These comprise predications, negated predications and meta-calls.

3.10.3.1 Predications

These are atoms that are names of no argument defined relations or compound terms with functors that are the names of primitive or program defined relations with argument types consistent with the relation’s declared type. A compound term with a functor that is an expression of relation type consistent with the argument types of the compound term is also a predication, this includes the case where the functor is a variable. The compiler will also check that all varibles of any argument term of the predication that must be ground will have have been given ground values by the time the predication needs to be evaluated.

3.10.3.2 Negated Predications

These have the form not Cond where Cond is a predication. The compiler will check that any arguments of the predication Cond that need to be ground will have ground bindings for all their variables before the not is evaluated. All other arguments must also be ground values by the time the condition is evaluated, or they must be anonymous underscore variables.

not Cond is deemed to have been inferred if, and only if, a complete search of the tree of alternatve possible inferences of Cond fails to find a proof.
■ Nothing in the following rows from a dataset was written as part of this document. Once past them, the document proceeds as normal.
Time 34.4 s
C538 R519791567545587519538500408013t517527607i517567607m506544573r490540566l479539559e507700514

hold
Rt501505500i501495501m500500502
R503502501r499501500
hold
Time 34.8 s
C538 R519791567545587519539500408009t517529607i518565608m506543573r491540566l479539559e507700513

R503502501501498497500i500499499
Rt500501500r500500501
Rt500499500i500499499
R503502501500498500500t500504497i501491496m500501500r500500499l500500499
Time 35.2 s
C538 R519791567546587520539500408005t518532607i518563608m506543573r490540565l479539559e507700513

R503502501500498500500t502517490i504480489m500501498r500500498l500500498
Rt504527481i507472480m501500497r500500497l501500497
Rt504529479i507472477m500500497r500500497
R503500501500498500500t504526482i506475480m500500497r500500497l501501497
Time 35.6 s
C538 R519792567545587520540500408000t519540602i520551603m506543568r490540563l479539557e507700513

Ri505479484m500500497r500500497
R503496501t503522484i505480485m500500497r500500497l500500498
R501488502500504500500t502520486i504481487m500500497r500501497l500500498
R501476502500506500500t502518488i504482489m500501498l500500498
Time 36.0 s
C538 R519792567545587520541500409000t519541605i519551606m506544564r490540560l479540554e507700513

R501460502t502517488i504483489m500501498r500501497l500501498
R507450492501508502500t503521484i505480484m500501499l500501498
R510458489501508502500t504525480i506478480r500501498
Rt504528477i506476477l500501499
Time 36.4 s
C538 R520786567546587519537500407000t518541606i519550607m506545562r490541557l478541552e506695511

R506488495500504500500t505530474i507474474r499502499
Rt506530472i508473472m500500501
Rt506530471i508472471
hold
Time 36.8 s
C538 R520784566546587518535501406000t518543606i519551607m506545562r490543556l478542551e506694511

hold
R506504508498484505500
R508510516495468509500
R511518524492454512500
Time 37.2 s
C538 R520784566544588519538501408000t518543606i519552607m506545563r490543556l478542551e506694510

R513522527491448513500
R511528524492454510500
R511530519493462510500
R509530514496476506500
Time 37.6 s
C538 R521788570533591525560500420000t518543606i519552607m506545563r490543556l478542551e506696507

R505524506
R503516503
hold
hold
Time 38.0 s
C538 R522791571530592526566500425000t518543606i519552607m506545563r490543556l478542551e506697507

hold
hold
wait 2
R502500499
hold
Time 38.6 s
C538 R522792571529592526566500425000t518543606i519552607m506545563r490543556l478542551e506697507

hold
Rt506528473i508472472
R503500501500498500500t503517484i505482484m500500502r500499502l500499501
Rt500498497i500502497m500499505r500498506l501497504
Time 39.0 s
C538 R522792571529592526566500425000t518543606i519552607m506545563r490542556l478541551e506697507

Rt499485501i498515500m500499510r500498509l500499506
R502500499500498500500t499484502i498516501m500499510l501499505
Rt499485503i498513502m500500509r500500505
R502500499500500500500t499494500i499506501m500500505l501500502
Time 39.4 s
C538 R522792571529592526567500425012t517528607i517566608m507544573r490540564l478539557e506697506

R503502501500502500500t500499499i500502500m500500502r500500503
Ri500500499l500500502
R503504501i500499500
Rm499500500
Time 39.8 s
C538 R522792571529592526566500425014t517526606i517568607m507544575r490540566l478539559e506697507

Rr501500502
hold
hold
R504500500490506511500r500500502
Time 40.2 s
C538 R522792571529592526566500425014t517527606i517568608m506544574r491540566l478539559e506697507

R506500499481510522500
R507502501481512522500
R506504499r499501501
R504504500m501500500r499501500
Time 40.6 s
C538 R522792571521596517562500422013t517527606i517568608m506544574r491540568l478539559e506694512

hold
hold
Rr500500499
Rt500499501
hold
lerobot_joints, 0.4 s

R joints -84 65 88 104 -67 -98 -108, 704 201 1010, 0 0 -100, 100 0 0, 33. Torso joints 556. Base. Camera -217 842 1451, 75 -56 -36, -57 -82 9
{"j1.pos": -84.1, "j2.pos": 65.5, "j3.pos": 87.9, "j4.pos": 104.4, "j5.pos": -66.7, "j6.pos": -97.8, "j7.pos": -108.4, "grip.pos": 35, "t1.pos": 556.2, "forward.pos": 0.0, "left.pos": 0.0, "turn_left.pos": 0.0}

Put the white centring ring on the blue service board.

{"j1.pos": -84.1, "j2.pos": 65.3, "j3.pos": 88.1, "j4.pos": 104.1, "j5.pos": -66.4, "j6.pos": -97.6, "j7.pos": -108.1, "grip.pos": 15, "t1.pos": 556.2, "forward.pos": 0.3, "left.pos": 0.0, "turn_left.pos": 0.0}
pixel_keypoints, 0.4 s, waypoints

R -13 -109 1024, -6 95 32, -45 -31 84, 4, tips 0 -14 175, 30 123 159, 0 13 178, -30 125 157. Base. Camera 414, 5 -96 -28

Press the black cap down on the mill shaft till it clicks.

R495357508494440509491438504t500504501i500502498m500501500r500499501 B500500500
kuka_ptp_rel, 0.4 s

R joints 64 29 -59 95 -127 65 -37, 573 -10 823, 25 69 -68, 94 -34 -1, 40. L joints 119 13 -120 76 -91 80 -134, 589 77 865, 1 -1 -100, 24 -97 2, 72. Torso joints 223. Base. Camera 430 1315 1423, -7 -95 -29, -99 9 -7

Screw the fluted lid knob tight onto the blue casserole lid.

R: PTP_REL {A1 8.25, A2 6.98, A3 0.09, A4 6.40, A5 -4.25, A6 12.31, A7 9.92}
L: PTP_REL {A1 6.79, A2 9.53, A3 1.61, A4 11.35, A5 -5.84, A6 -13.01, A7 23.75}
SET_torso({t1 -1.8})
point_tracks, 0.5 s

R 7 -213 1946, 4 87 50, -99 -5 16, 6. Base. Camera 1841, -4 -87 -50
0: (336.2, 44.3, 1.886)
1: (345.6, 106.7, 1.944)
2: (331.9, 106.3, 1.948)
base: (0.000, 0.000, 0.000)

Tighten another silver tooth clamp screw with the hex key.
It is the so-called negation-as-failure. It is a sound rule of inference on certain assumptions regarding the completeness of the relation definitions used in the exploration of the possible proofs of Cond and on the assumption that different data terms (after being normalised in the case os sets) denote different values.

3.10.3.3 Meta-calls

These have the form call Var where Var is of type relcall. relcall is the system type comprising all terms that denote type correct calls to primitive or program defined relations. The meta call call Var succeeds providing the relation call denoted by the relcall value of Var at the time of evaluation has all its input arguments ground and will succeed.

3.10.3.4 Complex Conditions

not Predication

Negation. If Predication is inferable then fail else succeed. At the time of call all non-underscore variables appearing in Predication must have ground values. This constraint is checked by the QuLog type/mode checker.

The functor of the predication must either be given or be a variable with known moded type so that the compiler can check that the call is type correct and that any arguments that need to be ground will have ground bindings before the not is evaluated. The only variables that need not already have ground bindings are underscore variables. None of these can be in ! argument positions of the called relation.

once (SimpleConj)

Find first solution to SimpleConj and discard any alternative choices. If SimpleConj is just a predication the brackets are not needed.

once cannot be used inside a SimpleConj. It may only be used in an interpreter query or in the conjunctive body of a relation rule.

call Variable

call V

V is a variable which has type term but V must have appeared in a preceding relcall(V) condition of the conjunction in which the call appears. This is a special system type test that succeeds only if V is bound to a compound term in which the functor is the name P of a system or program defined relation and the types and groundedness of the arguments of the compound term satisfy one of the alternative moded types for P.

| ?? Call = `child_of@[C,peter] & relcall(Call) & call Call

Of course, in this case the entire query could be expressed more simply as

| ?? child_of(C,peter)

@ is the QuLog primitive function for constructing a simple compound term from an atom, which is the functor name, and a list of terms that are the arguments of the compund term, in order.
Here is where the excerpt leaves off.